Try to avoid complex nested data structures. I believe people tend to
grok them only while they are intensively using the data structure. After the
program is finished, or is set aside for a while, the data structure quickly
becomes mystifying.
Objects can be used to retain or even add richness to the data structure in a saner, more organized way. For instance, it appears the item and price always go together. So the two pieces of data might as well be paired in an object:
class Item(object):
def __init__(self,name,price):
self.name=name
self.price=price
Similarly, a person seems to have an id and name and a set of possessions:
class Person(object):
def __init__(self,id,name,*items):
self.id=id
self.name=name
self.items=set(items)
If you buy into the idea of using classes like these, then your list_dicts could become
list_people = [
Person('001','jim',Item('pencil',0.99)),
Person('002','mary',Item('book',15.49)),
Person('002','mary',Item('tape',7.99)),
Person('003','john',Item('pen',3.49)),
Person('003','john',Item('stapler',9.49)),
Person('003','john',Item('scissors',12.99)),
]
Then, to merge the people based on id, you could use Python's reduce function,
along with take_items, which takes (merges) the items from one person and gives them to another:
def take_items(person,other):
'''
person takes other's items.
Note however, that although person may be altered, other remains the same --
other does not lose its items.
'''
person.items.update(other.items)
return person
Putting it all together:
import itertools
import operator
class Item(object):
def __init__(self,name,price):
self.name=name
self.price=price
def __str__(self):
return '{0} {1}'.format(self.name,self.price)
class Person(object):
def __init__(self,id,name,*items):
self.id=id
self.name=name
self.items=set(items)
def __str__(self):
return '{0} {1}: {2}'.format(self.id,self.name,map(str,self.items))
list_people = [
Person('001','jim',Item('pencil',0.99)),
Person('002','mary',Item('book',15.49)),
Person('002','mary',Item('tape',7.99)),
Person('003','john',Item('pen',3.49)),
Person('003','john',Item('stapler',9.49)),
Person('003','john',Item('scissors',12.99)),
]
def take_items(person,other):
'''
person takes other's items.
Note however, that although person may be altered, other remains the same --
other does not lose its items.
'''
person.items.update(other.items)
return person
list_people2 = [reduce(take_items,g)
for k,g in itertools.groupby(list_people, lambda person: person.id)]

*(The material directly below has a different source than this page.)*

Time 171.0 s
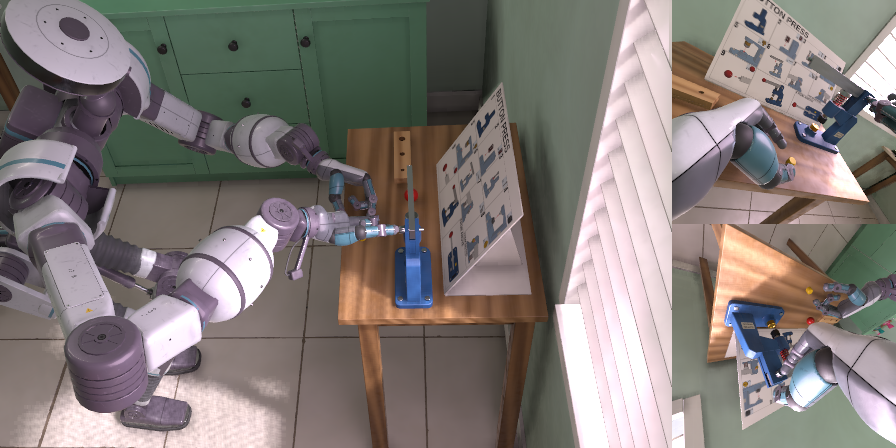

for person in list_people2:
print(person)
This looks very much like a homework problem.
As the above poster mentioned, there are a few more appropriate data structures for this kind of data, some variant on the following might be reasonable:
[ ('001', 'jim', [('pencil', '0.99')]),
('002', 'mary', [('book', '15.49'), ('tape', '7.99')]),
('003', 'john', [('pen', '3.49'), ('stapler', '9.49'), ('scissors', '12.99')])]

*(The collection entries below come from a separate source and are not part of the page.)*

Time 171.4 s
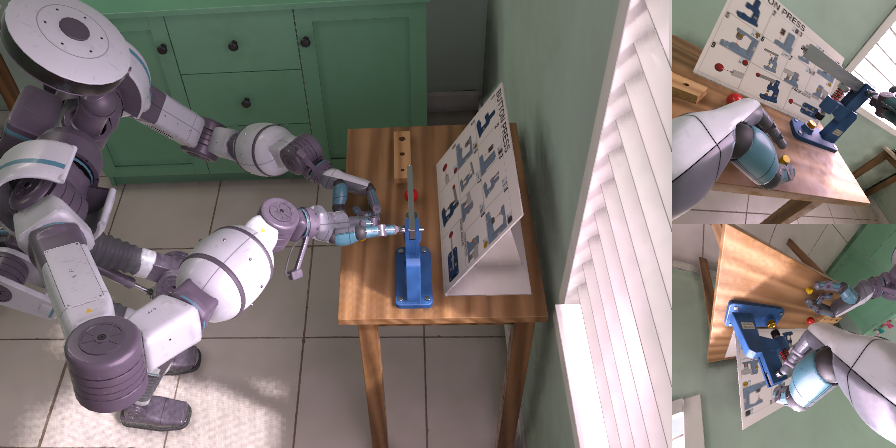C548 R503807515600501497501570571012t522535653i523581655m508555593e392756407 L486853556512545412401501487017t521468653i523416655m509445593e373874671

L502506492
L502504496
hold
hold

This can be made with the relatively simple:
list2 = []
for id,iter in itertools.groupby(list_dicts,operator.itemgetter('id')):
idList = list(iter)
list2.append((id,idList[0]['name'],[(z['item'],z['price']) for z in idList]))
The interesting thing about this question is the difficulty in extracting 'name' when using groupby, without iterating past the item.
To get back to the original goal though, you could use code like this (as the OP suggested):
list3 = []
for id,name,itemList in list2:
newitem = dict({'id':id,'name':name})
for index,items in enumerate(itemList):
newitem['item'+str(index+1)] = items[0]
newitem['price'+str(index+1)] = items[1]
list3.append(newitem)
I imagine it would be easier to combine the items in list_dicts into something that looks more like this:
list_dicts2 = [{'id':1, 'name':'jim', 'items':[{'itemname':'pencil','price':'0.99'}], {'id':2, 'name':'mary', 'items':[{'itemname':'book','price':'15.49'}, {'itemname':'tape','price':'7.99'}]]
You could also use a list of tuples for 'items' or perhaps a named tuple.